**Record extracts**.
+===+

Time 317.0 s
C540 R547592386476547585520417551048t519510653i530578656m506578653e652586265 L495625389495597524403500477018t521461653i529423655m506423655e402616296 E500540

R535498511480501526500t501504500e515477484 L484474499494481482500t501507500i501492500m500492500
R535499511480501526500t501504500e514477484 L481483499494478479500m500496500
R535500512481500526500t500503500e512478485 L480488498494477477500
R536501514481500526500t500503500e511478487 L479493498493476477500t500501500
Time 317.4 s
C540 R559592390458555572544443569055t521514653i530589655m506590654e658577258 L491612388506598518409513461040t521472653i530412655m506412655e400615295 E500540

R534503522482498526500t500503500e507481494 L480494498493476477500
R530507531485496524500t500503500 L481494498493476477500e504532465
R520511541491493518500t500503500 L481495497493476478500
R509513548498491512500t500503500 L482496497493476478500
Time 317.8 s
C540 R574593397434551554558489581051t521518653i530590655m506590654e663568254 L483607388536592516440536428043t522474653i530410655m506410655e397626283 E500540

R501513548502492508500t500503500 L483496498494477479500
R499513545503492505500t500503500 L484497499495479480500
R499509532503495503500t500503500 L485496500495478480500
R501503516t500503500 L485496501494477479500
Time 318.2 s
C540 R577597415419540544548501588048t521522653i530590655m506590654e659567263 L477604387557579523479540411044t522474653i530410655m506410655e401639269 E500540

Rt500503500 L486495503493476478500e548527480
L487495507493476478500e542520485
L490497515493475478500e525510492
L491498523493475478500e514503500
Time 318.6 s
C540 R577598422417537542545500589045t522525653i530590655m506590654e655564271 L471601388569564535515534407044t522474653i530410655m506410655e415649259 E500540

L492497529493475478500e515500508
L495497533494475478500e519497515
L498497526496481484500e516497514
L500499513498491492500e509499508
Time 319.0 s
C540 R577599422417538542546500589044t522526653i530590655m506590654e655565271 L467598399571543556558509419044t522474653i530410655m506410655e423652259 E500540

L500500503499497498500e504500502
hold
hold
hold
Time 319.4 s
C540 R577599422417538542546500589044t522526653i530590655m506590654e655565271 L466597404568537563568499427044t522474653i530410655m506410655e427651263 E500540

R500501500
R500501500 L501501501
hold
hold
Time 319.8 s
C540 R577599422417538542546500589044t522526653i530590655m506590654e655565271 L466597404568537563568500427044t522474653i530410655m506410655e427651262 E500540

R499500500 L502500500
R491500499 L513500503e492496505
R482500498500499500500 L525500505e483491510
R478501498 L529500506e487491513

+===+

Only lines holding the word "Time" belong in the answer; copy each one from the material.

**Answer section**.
Time 317.0 s
Time 317.4 s
Time 317.8 s
Time 318.2 s
Time 318.6 s
Time 319.0 s
Time 319.4 s
Time 319.8 s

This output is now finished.